American ambassador to Latvia

Melissa Argyros is an American real estate investor and diplomat who has served as United States ambassador to Latvia since 2026.

== Early life and education ==
Argyros is the daughter of billionaire George Argyros, who served as U.S. Ambassador to Spain under George W. Bush from 2001 to 2004. In 2007, she received a bachelor's degree from Chapman University, where her family later gifted $10,000,000 to open the Argyros College of Business and Economics in honor of her father.

== Philanthropic and political activity ==
Between 2024 and 2025, Argyros contributed more than $2,000,000 to the Trump Vance Inaugural Committee.

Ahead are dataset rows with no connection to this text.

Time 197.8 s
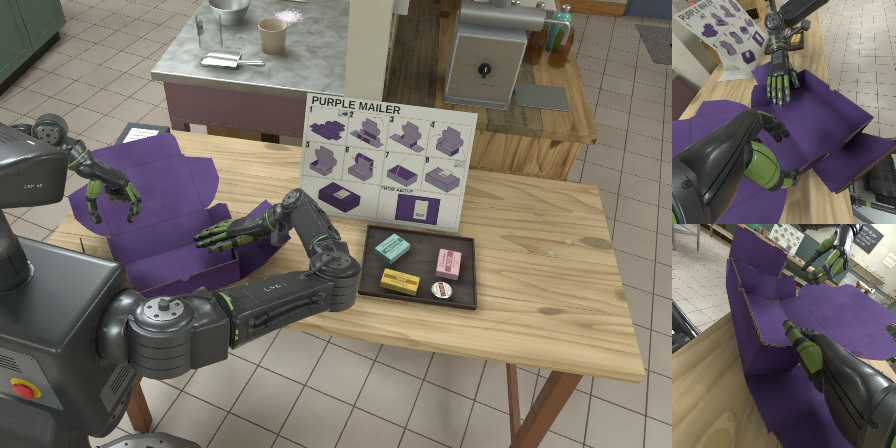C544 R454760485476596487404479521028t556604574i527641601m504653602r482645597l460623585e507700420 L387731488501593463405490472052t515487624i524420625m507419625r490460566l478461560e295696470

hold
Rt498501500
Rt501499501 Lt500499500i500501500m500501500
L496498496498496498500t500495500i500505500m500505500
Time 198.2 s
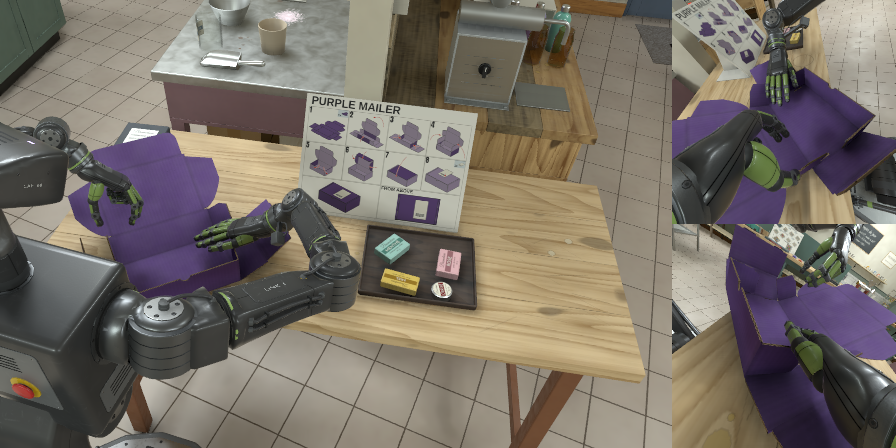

Argyros serves as co-CEO of the Argyros Family Foundation. She has been on the board of trustees for several political groups and nonprofits including the Richard Nixon Foundation, New Majority, Boy Scouts of America, Chapman University, and Orange County School of the Arts.

== Ambassadorship ==
In April 2025, President Donald Trump nominated Argyros to be United States ambassador to Latvia.

She was confirmed by the United States Senate on December 18, 2025, as part of an en bloc confirmation.

Argyros was sworn in as U.S. ambassador on January 12, 2026, and presented her credentials to President Edgars Rinkēvičs on February 20, 2026.